Como está de disco novo — o ótimo “Chosen” — e as gravações ocorreram em trio, Hughes trouxe para a estrada os parceiros Søren Andersen, guitarrista dinamarquês que o acompanha há 17 anos, e o baterista Ash Sheehan. O formato enxuto beneficia todos os envolvidos. Sem teclados para competir — e às vezes até amenizar as coisas — o baixo de Hughes soa cavalar, enquanto Sheehan guia o estouro espancando o kit mínimo e eficaz de maneira impiedosa. Andersen, por sua vez, traduz sua ética profissional em versatilidade e fidelidade aos riffs de Iommi, Thrall, Joe Bonamassa e do saudoso Mel Galley.

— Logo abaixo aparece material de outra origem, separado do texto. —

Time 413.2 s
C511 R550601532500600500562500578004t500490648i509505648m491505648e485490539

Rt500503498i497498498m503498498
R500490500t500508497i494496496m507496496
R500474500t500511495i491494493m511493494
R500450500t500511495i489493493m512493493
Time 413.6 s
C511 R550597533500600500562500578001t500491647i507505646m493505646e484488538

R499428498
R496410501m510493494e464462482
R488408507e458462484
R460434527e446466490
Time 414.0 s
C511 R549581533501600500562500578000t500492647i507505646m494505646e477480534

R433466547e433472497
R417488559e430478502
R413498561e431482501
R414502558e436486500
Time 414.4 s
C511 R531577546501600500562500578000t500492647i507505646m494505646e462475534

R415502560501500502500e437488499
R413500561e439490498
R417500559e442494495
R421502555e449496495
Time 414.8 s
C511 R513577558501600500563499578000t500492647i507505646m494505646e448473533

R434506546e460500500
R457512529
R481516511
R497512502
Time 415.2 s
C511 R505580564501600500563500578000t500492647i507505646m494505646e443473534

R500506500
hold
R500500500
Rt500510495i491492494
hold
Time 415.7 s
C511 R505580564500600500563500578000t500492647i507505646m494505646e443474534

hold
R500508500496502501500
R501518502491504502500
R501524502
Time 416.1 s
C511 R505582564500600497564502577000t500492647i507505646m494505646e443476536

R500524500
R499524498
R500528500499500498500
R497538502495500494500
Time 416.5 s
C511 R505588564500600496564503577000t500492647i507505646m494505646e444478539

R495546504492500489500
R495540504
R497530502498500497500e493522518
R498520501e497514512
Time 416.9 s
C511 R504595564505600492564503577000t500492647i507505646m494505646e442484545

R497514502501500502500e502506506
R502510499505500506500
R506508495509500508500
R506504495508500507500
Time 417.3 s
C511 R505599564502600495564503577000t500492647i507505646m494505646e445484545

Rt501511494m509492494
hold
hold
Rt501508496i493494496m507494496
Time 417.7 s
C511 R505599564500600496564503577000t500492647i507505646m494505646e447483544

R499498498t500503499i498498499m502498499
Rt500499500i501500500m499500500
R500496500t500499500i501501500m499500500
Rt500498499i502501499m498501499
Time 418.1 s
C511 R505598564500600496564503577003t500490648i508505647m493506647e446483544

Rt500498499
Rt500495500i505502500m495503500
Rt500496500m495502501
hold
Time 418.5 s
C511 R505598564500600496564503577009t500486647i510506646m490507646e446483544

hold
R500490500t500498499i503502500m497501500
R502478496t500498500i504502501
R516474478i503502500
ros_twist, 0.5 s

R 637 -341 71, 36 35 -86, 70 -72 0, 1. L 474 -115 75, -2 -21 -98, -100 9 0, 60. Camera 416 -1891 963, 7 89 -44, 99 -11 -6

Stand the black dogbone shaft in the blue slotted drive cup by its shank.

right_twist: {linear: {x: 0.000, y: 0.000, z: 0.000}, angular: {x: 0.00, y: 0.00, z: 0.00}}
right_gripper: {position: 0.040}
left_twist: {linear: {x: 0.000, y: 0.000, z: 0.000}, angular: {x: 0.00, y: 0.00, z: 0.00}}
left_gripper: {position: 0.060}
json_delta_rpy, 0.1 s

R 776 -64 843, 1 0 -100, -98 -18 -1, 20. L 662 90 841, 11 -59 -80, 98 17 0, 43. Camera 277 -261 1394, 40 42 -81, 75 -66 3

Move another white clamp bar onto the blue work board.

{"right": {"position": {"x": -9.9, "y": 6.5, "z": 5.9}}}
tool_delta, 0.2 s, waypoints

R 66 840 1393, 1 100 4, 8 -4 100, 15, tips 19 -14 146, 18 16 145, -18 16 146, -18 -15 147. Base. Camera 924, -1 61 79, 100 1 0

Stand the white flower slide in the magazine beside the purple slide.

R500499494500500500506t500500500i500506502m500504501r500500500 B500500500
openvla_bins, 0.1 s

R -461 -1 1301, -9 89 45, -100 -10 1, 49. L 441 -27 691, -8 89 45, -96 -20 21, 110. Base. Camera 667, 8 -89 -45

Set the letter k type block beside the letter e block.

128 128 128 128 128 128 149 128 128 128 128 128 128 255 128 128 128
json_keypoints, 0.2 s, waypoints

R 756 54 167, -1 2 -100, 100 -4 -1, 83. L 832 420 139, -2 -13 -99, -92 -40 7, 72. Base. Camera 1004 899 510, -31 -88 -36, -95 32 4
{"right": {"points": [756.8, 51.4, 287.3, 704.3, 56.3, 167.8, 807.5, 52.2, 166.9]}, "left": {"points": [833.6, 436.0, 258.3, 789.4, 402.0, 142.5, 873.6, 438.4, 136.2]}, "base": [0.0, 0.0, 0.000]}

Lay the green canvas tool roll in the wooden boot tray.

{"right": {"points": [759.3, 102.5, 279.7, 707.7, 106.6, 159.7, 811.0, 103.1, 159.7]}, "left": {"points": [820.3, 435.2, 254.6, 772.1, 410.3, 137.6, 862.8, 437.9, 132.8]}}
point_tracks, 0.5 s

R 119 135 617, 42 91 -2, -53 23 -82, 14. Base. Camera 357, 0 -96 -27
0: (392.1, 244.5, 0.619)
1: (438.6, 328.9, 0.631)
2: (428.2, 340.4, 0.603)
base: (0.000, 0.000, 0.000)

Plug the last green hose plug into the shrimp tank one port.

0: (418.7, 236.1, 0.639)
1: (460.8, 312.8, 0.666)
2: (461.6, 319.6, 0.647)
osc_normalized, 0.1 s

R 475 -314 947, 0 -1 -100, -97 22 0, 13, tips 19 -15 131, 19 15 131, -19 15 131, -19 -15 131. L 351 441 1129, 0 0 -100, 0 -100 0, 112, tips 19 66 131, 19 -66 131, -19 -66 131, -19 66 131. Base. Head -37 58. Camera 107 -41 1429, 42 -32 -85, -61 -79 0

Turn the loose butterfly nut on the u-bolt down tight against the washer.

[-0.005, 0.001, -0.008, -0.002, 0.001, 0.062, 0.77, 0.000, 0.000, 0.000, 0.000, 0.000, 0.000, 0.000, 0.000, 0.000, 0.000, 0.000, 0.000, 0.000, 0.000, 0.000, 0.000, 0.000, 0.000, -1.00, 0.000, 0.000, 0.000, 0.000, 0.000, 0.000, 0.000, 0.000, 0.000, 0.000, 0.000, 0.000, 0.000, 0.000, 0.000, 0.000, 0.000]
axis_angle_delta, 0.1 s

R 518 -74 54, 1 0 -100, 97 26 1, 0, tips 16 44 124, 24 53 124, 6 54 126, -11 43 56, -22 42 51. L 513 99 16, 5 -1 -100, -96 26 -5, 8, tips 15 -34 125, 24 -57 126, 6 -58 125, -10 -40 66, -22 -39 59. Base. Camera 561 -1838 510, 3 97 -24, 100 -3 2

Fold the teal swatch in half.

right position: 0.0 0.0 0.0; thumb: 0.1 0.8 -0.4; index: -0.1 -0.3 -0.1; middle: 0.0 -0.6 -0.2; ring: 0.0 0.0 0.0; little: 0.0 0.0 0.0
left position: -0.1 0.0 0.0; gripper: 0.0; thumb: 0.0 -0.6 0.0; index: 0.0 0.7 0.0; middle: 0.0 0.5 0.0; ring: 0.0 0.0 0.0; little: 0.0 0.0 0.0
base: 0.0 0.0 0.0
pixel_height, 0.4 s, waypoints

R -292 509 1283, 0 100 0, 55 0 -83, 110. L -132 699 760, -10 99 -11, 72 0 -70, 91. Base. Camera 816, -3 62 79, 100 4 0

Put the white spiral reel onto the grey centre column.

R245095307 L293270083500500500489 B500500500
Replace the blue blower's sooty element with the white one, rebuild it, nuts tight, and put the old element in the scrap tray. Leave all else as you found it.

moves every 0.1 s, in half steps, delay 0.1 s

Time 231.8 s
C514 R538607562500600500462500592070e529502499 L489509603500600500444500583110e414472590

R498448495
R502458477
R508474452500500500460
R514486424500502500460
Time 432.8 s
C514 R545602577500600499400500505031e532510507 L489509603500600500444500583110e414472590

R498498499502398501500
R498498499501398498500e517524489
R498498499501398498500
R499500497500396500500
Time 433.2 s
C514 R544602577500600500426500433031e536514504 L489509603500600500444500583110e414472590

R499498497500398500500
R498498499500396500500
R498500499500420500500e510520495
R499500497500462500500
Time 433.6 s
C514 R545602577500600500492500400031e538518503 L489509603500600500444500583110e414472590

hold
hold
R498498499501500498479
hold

Verdade seja dita: o clima no Circo Voador, Rio de Janeiro, na última sexta-feira (14), era de incerteza após o ocorrido na véspera em Belo Horizonte, quando, desidratado, Hughes precisou interromper a apresentação para receber atendimento médico e, sem condições de voltar ao palco, deu o show por encerrado após a sexta música. Com a pontualidade mais britânica possível, Glenn e seus asseclas subiram ao palco e o que se viu foi um dinossauro em nova pele. Econômico nos movimentos, entornou todo o pote de mana nas palhetadas e nos diversos floreios vocais que nos fazem crer que Deus tem, sim, seus eleitos. Impressiona — na mesma proporção em que arrepia — vê-lo estender notas agudíssimas com a mesma facilidade que tinha na década de 1970. É de fazer cantores aspirantes optarem por empregos CLT.

Houve momentos de puro storytelling. Hughes contou as origens de músicas que se orgulha de ter escrito aos 18 anos na cozinha da casa da avó, como “Medusa”, faixa-título do segundo e mais clássico trabalho do Trapeze; de outras resultantes de um trabalho a quatro mãos com “um guitarrista muito talentoso de São Francisco” (Pat Thrall, não citado nominalmente); e de um par (“Grace” e “Dopamine”) que atesta a longeva amizade com o cara de fala mansa que cria os riffs de metal mais f#das de todos os tempos.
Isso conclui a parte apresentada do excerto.